Green Energy
Iran Charging 3 Americans with Espionage
h/t
Joshua Pundit:
Iran charges three detained Americans with espionageBy Ramin Mostafavi
TEHRAN (Reuters) - Iran has charged three detained U.S. citizens with espionage, the official IRNA news agency quoted a prosecutor as saying on Monday, but Secretary of State Hillary Clinton said there was no evidence to back the charges.
The three, Shane Bauer, 27, Sarah Shourd, 31, and Josh Fattal, 27, were held after they crossed into Iran from northern Iraq at the end of July. Their families said they strayed across the border accidentally. "The three are charged with espionage," Tehran general prosecutor Abbas Jafari Dolatabadi told IRNA. "Investigations continue into the three detained Americans in Iran."
The case comes at a time of higher tensions between Iran and the West over Tehran's nuclear plans and after Iranian officials accused foreign nations of fuelling the worst unrest for three decades that erupted after a disputed June presidential election.
The United States has sent strong messages to Iran urging the release of the three hikers, calling on the authorities to exercises "compassion" toward the three Americans.
"We believe strongly that there is no evidence to support any charge whatsoever," Clinton said in Berlin on Monday.
"And we would renew our request on behalf of these three young people and their families that the Iranian government exercise compassion and release them so they can return home, and we will continue to make that case," she added.
Iranian President Mahmoud Ahmadinejad suggested in an interview with the American television network NBC in September that the Americans' release might be linked to the release of Iranian diplomats he said were being held by U.S. troops in Iraq.
Under Iran's Islamic sharia law, espionage is a crime that is punishable by death.
Some Iranian officials linked the illegal entry of the Americans to the turmoil that erupted after Iran's June poll.
DANISH STUDENT
Ahmadinejad's re-election on June 12, sparked Iran's worst unrest since the 1979 Islamic revolution. Authorities have denied any vote-rigging and portrayed the unrest as a foreign-backed bid to undermine the Islamic state.

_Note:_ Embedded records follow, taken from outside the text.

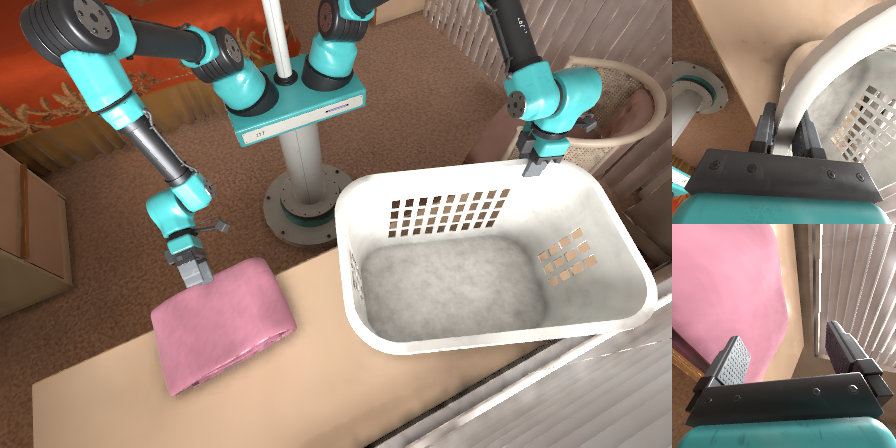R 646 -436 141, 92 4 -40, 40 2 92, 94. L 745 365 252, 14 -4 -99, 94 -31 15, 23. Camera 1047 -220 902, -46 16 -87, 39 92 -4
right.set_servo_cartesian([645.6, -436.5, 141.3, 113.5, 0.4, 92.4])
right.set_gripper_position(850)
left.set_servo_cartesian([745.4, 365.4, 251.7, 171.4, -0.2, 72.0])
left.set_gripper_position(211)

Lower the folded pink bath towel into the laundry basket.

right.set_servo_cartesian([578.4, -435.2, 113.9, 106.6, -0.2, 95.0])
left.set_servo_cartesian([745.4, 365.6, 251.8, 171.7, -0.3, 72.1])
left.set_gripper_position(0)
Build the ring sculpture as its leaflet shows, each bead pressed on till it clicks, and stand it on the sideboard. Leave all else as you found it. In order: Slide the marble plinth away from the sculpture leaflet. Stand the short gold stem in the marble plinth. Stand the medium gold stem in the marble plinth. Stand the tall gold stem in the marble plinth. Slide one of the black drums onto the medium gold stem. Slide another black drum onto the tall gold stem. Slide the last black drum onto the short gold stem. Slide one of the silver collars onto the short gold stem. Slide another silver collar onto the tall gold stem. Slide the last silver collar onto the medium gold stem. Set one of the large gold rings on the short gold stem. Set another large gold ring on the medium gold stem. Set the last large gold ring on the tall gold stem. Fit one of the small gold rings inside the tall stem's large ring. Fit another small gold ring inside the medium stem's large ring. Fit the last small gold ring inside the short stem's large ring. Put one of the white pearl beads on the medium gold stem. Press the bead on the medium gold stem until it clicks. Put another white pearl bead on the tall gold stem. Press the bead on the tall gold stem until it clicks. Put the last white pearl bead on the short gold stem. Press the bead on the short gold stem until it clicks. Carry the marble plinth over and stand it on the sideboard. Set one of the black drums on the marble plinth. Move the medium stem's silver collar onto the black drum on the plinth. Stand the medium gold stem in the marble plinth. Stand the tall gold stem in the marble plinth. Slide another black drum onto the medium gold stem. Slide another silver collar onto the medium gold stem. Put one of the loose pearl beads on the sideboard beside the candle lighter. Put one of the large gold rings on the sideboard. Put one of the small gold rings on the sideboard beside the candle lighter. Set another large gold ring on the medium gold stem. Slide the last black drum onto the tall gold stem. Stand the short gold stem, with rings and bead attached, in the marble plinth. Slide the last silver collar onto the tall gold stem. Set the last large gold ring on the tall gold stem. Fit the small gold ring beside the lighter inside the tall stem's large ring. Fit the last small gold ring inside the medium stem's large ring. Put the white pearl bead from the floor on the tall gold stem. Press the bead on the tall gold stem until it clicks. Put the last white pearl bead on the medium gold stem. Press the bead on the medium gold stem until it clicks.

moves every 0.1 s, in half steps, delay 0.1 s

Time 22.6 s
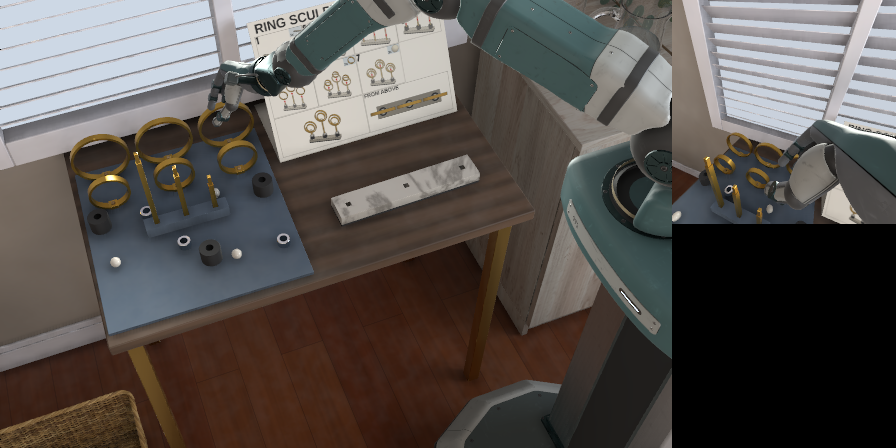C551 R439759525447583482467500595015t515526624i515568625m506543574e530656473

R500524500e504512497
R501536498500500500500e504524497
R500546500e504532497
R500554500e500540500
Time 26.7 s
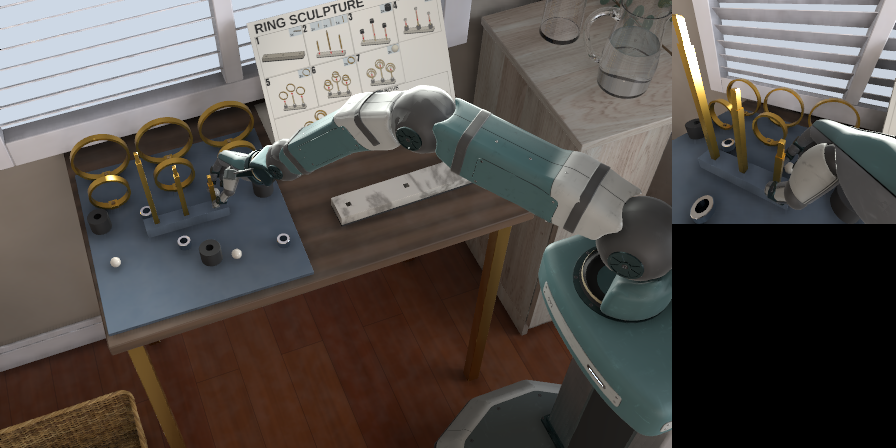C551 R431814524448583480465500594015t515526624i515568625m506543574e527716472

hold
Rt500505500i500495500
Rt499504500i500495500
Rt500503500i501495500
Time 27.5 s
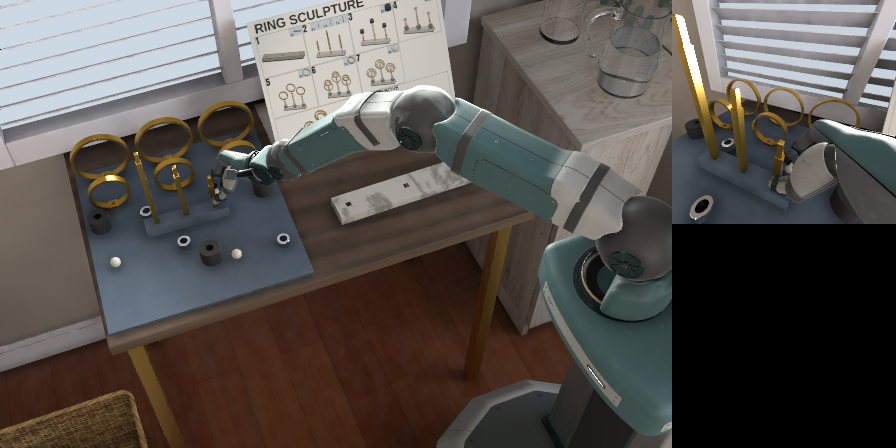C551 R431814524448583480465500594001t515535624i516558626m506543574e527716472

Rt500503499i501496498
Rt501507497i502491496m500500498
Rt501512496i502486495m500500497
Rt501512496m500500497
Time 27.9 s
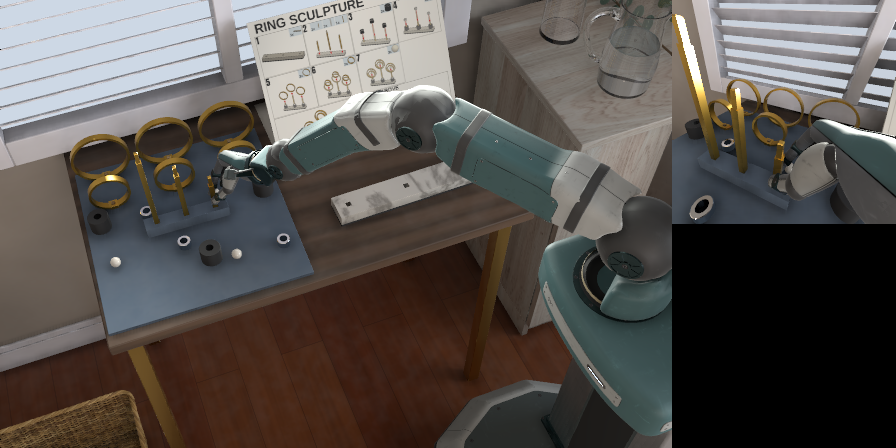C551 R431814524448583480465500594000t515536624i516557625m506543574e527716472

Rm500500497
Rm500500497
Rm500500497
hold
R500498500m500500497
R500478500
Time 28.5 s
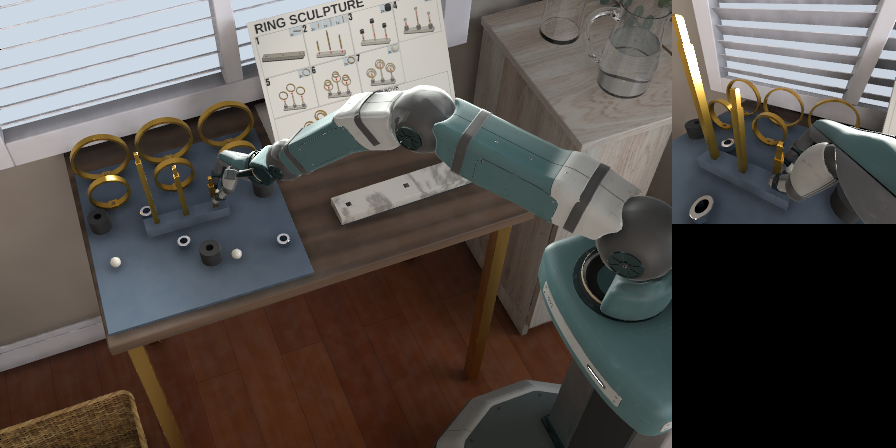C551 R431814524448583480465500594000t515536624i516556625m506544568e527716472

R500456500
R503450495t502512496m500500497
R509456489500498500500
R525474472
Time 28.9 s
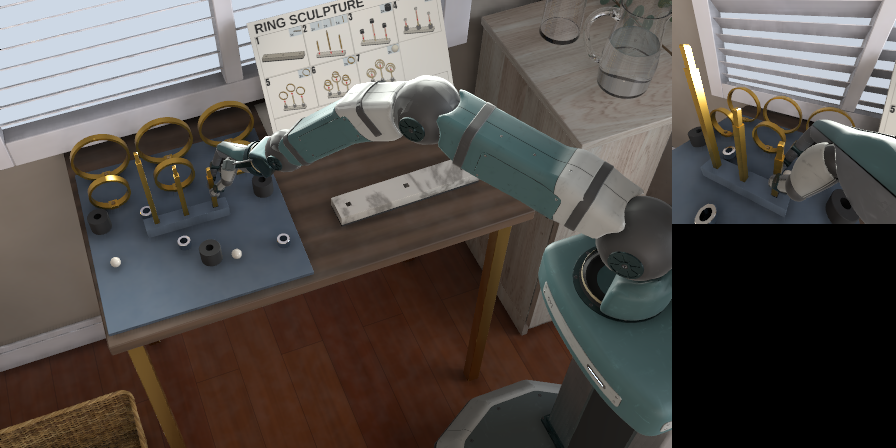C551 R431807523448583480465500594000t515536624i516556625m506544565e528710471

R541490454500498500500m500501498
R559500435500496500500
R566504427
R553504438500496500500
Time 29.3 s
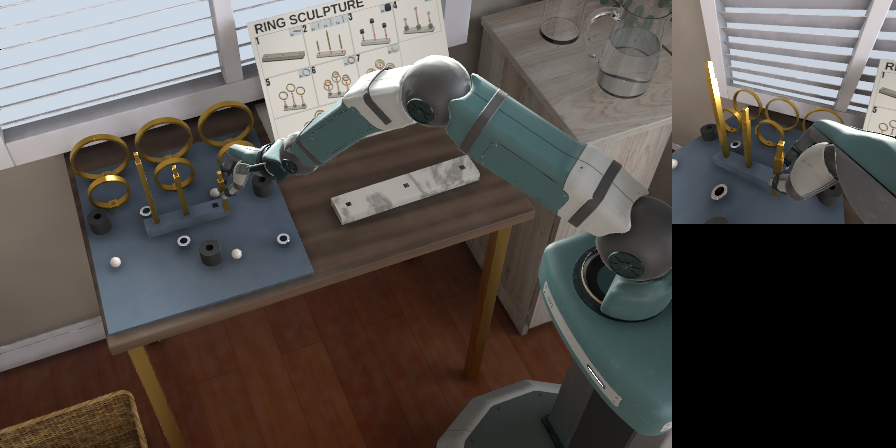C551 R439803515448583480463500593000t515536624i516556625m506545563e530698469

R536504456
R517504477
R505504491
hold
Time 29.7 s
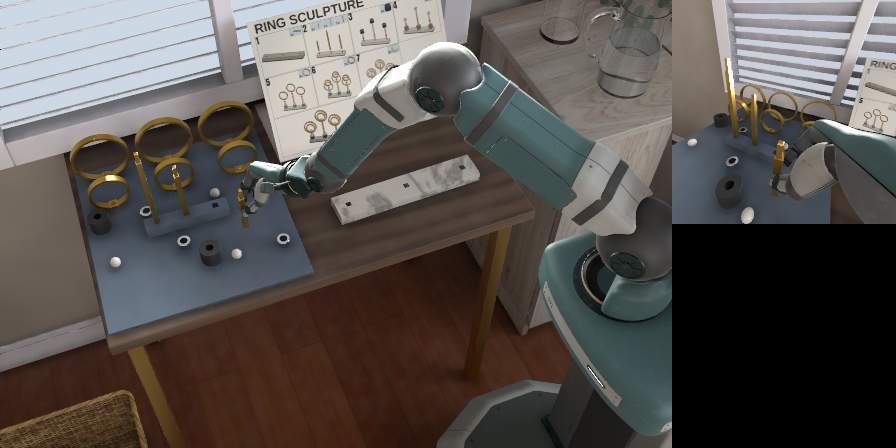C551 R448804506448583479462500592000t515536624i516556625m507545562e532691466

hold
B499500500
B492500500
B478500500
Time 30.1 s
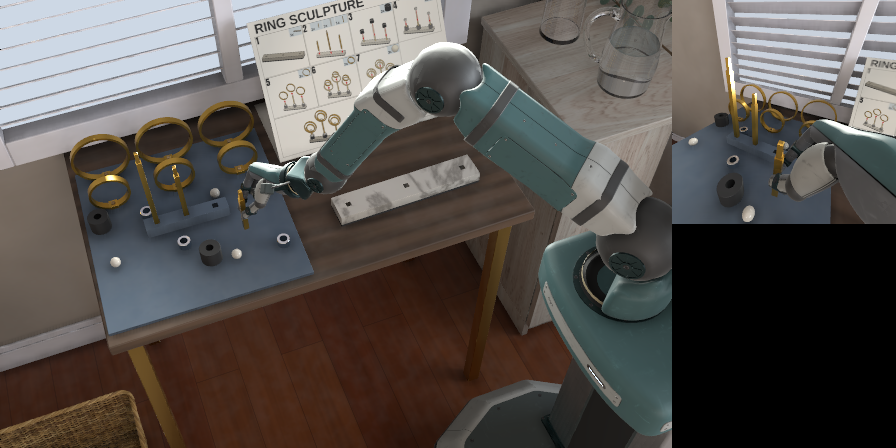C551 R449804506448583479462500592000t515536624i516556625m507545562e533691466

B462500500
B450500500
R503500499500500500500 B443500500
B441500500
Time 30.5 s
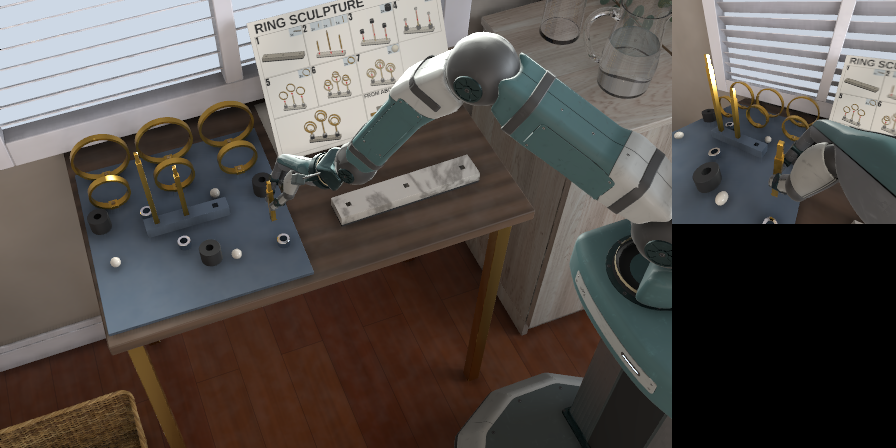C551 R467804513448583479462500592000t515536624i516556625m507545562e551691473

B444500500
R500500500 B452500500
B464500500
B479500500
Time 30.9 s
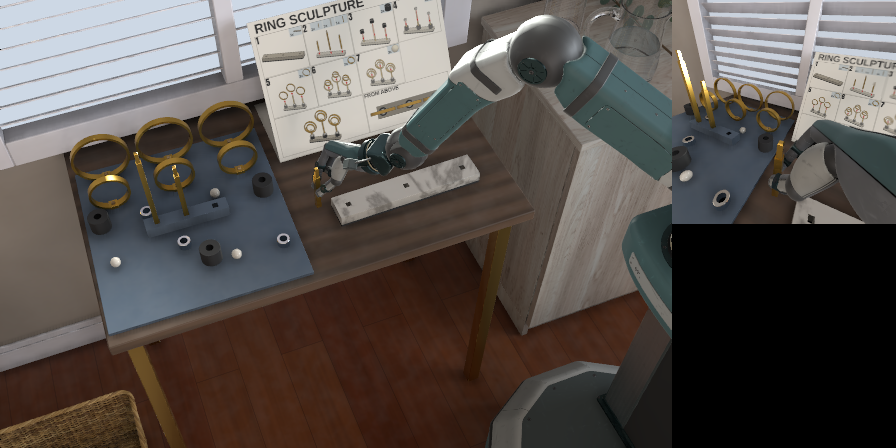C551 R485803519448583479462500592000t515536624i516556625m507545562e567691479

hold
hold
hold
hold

Dolatabadi said the case of a Danish student, detained during a rally on November 4 to mark the 30th anniversary of the seizure of the U.S. embassy that also saw opposition demonstrations, was under investigation.
"This accused Danish citizen has introduced himself as a reporter but he holds no official press accreditation. Investigations about him continue," he said. "Today the Danish embassy lawyer was allowed to meet the prisoner."
Police clashed with supporters of Iran's opposition leader Mirhossein Mousavi in Tehran on Wednesday when they used the anti-U.S. rallies to revive protests against the clerical establishment after June's vote.
Iranian police detained more than 100 people for "disturbing public order" during the rally. IRNA said a reporter from Agence France Presse who was detained in the protests was among five people released on Saturday.
Clotilde Reiss, a French teaching assistant, was also arrested in Iran on spying charges on July 1 in connection with the post-vote unrest. She was released on bail in August but not allowed to leave the country.
The election and its aftermath have also exposed deep rifts over relations with the West and reform within the clerical leadership, already under international pressure over its nuclear program.
Washington fears Iran is seeking a nuclear bomb and has threatened more sanctions through the United Nations. Tehran says its nuclear program aims to generate electricity.
Iran's top authority Supreme Leader Ayatollah Ali Khamenei's deep aversion for the West blurs any prospect of a way out of the nuclear row soon or resumption of ties with Washington, which
cut relations with Iran shortly after the revolution.